Baden - Baden

 
Por Antonio Salgado Pérez (Publicado en La Gaceta de Canarias el 3 de enero de 2002).
 
 
 
          Aquí no proliferan ni las mochilas ni las alpargatas. Se observa mucho movimiento en las principales calles y los restaurantes no dan abasto. Estamos en vías fundamentalmente peatonales pero, de vez en cuando, surge algún que otro autobús, léase guagua. 
 
          Ni un confeti en el suelo. Ni un mendigo en sus esquinas. El visitante, predominantemente teutón, es mesurado y tranquilo; de buenos modales; callado; “más propio de confesonario que de púlpito”, como mis entrañables compañeros auditores internos.

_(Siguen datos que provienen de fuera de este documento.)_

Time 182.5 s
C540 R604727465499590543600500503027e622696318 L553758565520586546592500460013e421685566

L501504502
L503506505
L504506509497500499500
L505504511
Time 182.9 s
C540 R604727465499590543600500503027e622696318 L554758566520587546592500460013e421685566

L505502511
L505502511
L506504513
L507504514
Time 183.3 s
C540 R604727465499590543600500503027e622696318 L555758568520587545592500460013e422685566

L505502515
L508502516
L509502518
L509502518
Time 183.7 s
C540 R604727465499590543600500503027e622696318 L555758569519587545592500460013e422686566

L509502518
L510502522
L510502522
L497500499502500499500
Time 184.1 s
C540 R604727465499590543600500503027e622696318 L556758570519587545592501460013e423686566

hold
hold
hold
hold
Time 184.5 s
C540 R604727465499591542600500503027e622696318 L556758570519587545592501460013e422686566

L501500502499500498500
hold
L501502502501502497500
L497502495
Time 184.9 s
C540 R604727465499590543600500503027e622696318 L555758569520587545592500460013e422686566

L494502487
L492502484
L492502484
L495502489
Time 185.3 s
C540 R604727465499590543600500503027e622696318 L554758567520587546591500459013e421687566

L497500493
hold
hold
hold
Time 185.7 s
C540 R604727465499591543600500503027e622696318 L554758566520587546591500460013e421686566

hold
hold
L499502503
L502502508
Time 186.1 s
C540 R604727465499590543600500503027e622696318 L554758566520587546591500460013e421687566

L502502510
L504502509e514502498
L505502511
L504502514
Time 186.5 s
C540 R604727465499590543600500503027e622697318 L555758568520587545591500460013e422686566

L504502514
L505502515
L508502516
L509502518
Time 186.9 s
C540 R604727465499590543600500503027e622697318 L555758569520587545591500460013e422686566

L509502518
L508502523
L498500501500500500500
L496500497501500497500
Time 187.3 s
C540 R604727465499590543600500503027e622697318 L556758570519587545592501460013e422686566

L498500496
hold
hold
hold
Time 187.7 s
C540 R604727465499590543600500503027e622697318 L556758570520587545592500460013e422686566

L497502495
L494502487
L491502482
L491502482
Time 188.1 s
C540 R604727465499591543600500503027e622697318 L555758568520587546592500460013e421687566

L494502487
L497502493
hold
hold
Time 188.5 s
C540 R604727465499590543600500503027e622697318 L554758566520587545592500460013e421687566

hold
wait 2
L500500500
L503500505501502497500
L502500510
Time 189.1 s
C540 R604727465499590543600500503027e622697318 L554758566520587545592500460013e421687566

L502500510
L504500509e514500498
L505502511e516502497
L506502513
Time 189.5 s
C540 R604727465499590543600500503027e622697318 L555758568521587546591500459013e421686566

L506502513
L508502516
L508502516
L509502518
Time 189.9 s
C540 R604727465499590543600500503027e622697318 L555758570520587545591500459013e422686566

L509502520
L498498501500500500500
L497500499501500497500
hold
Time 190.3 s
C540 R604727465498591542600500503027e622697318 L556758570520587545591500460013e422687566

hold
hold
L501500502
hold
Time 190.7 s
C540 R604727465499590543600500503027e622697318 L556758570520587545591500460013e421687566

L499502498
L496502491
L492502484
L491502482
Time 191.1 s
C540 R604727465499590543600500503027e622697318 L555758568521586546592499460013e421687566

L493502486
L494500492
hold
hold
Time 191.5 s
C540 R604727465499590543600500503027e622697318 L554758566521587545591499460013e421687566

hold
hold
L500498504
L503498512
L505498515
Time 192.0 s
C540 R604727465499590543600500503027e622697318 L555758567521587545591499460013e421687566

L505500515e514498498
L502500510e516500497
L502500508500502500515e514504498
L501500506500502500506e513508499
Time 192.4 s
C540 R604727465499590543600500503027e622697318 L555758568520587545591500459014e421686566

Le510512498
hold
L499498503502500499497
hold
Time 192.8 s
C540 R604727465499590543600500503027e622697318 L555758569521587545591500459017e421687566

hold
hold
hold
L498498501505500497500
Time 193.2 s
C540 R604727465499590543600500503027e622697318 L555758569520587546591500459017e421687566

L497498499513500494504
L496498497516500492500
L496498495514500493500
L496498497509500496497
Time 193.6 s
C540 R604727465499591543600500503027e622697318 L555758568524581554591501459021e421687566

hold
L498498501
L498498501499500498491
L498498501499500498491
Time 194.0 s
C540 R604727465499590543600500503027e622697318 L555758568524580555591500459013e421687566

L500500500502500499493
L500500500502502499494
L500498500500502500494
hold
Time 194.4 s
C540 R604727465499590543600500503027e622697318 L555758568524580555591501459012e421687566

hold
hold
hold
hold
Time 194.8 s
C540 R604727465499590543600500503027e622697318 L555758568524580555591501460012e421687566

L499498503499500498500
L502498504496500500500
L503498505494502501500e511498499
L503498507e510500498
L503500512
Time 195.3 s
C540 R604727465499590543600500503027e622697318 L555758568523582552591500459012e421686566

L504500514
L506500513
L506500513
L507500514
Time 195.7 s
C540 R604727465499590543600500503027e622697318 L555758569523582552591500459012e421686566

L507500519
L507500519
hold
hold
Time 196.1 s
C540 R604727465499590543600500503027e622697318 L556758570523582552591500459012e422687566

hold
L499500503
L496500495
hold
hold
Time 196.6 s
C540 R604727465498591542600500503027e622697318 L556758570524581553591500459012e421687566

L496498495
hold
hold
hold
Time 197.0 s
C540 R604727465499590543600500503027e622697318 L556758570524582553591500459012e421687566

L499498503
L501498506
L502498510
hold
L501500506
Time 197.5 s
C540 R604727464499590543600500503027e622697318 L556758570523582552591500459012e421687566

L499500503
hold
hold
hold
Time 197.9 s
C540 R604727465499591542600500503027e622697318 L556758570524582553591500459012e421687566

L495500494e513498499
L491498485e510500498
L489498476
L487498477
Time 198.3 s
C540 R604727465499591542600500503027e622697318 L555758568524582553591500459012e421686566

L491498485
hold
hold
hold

El taxista que nos ha trasladado al centro nos adelanta que “el turismo no ha estropeado a Baden-Baden”.
 
          Este núcleo, que apenas alberga cincuenta mil habitantes, fue considerado durante el siglo XIX como “la capital estival de Europa”; pero sigue, de algún modo, reflejando sus raíces romanas; su esplendor; su jet-society; la salud y el descanso, dúo ahora consolidado, en la periferia, con esos balnearios de aguas termales festoneados con las juguetonas y acariciantes burbujas y surtidores de Caracalla, donde los asiduos, entre la neblina producida por el vapor, eliminan toxinas, adiposidades y redondeces denunciadas en la báscula, mientras, a través de las enormes cristaleras del moderno edificio, los que están gozando en la cálida zambullida, observan a aquellos perplejos y ateridos turistas, presas de la gelidez ambiental del rígido invierno, que luego suelen introducirse, para saciar el gusanillo de la curiosidad, en el vetusto edificio Friedrich, pionero en el Viejo Continente de estos placeres del baño que aquí siguen pregonando “son únicos en el mundo”.
 
          ¿A quién en Baden-Baden se le puede olvidar su casino de juego? Su visita nos hace comprender la devoción que por esta joya arquitectónica tuvo la inmarchitable Marlene Dietrich, que obnubilada con sus muebles, sus murales, sus gigantescos techos, sus cuadros, sus esculturas, jarrones y lámparas, jamás dejó de afirmar que era “el más bello del mundo”. Pasear, muy despacio, por sus suntuosos salones, ahora solitarios, bien vale una visita, donde la imaginación nos hace acompañar de aquella legión de emperadores, reyes, artistas y personajes de alta alcurnia que aquí se daban cita sobre los tableros cuajados de números y señales que eran simples preludios para renombradas fiestas, donde “se bailaba y se aprovechaba la vida”.
 
          Baden-Baden, incrustada en la Selva Negra alemana, no sólo nos evoca fastuosidad y pompa, acontecimientos importantes y grandes manifestaciones, aristocracia y alta sociedad, como queda patentizada, por ejemplo en las columnas corintias del Kurhaus sino, también, aporta ese olor, característico y embriagador, de sus caldos, donde el viñedo también forma parte de su geografía, tan minúscula como ordenada, donde siempre, inevitablemente, se recuerda que sus crouppiers son los mejores del mundo, imbuidos en aquella atmosfera de ruletas francesas y americanas; bacará, black jack y póker.